Data EngineeringBig DataHadoop

Hadoop 2.3 Centralized Cache Feature Comparison to Spark RDD

A comparison of the new HDFS centralized cache management feature in Hadoop 2.3 with Spark RDDs, and why Spark still held the edge for in-memory processing.

28 February 2014 · 1 min read

Hadoop 2.3 introduced two notable features:

  • Heterogeneous Storage Hierarchy in HDFS (HDFS-2832)
  • In-memory Cache for HDFS data via DataNodes (HDFS-4949)

This post focuses on the centralized cache management feature in HDFS.

How It Works

The feature allows you to cache a particular HDFS directory into memory at the start of your job. Applications like Hive and Impala can then read data directly from memory. The existing approach was Short Circuit Reads (SCR), which allows SCR-aware applications to read directly from disk, bypassing the DataNode.

Sample command:

hdfs cacheadmin -addDirective -path <path> -pool <pool-name> [-force] [-replication <replication>] [-ttl <time-to-live>]
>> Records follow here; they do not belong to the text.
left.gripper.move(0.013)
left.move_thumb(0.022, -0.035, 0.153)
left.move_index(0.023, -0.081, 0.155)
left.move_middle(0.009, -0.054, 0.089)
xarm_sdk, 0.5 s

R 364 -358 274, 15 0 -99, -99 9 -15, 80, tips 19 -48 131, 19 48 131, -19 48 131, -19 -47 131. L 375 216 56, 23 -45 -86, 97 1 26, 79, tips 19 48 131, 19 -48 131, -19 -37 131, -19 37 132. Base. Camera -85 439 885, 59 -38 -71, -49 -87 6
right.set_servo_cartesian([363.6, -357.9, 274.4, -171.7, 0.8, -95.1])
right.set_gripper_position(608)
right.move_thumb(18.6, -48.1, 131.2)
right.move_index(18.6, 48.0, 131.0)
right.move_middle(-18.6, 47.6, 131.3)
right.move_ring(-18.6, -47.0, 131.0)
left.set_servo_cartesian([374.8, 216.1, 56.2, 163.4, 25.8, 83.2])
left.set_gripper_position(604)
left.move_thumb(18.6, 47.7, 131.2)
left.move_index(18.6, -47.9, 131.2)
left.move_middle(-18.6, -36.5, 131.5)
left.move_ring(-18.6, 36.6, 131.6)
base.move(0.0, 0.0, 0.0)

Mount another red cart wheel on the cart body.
Comparison with Spark RDDs

Compared to Spark’s model, RDDs are still superior because they maintain lineage for both transformations and writes happening on in-memory data. This means Spark can write intermediate data to RAM and work faster.

The HDFS cache management feature only boosts read performance. A few more improvements would be needed for Hadoop to match Spark in overall processing speed.

I am excited to see how downstream systems like Pig, Hive, and Impala will leverage this feature to process data faster. Things will keep getting better in the Hadoop ecosystem over the coming releases.